To run these estates and enjoy the comfortable life the British
desired, they needed lots of labor, the cheaper the better.
Therefore, the colonial government levied a tax on each adult male
that forced him to work six months per year just to pay the tax,
which was then used for the benefit of the settlers. The settlers
were harsh and cruel to their African laborers.
The "tribe" that was most affected by the British rule were the
Kikuyus, mainly because they lived on the fertile soil of a small
area on Mount Kenya. They were quickly forced off of their minimal
amount of land by the colonialists and consequently many of them
were forced onto the settlers' estates to work for them. The
Kikuyu are known for being very industrious, hard-working people
who early on saw the benefits of education.
Many of them became the low-level functionaries that any
government needs, including the British colonial authorities.
Mau Mau Rebellion
During World War II, many young Kenyan men were drafted into the
British army and served across the globe. Their eyes were opened
by what they saw and when they returned to Kenya after the war,
they found that they were given the same menial, low-paying
dead-end work. By the early 1950s, this dissatisfaction gave rise
to a protest movement called the "Mau Mau rebellion."
The Mau Mau movement was mostly among the Kikuyus and they forced
people to take an oath to oppose the British rule.
Perhaps 90 percent of the Kikuyu in Central Province on Mount
Kenya took the oath, willingly and unwillingly.
The remaining 10 percent were the loyalists who worked for the
British colonial government. Although Jomo Kenyatta, who later
became president, was originally jailed as a Mau Mau leader, they
soon realized that he was really a loyalist.

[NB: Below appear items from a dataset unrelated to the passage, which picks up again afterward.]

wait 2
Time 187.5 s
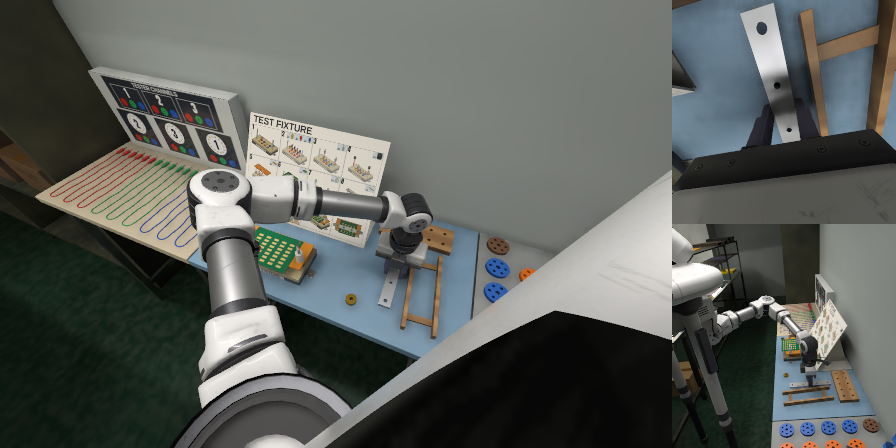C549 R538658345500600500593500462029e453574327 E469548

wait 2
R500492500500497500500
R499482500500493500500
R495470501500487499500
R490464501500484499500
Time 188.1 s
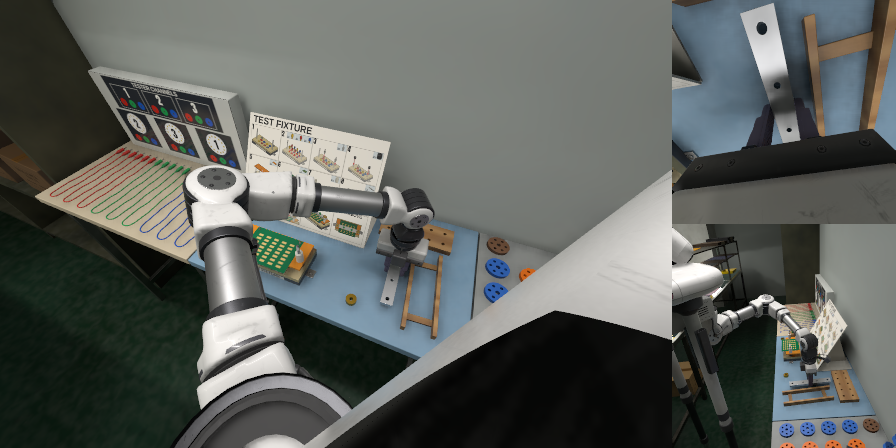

Additionally, his son, Peter Kenyatta, with Jomo Kenyatta's
blessing, was one of the leaders of the loyalists.
Kenyatta was soon separated from the other Mau Mau leaders.
The suppression of Mau Mau was extremely brutal. A larger
percentage of the Kikuyu population in Central Province died
during the suppression of Mau Mau in the 1950s than Rwandans
perished during the 1994 Rwandan genocide. Torture was prevalent.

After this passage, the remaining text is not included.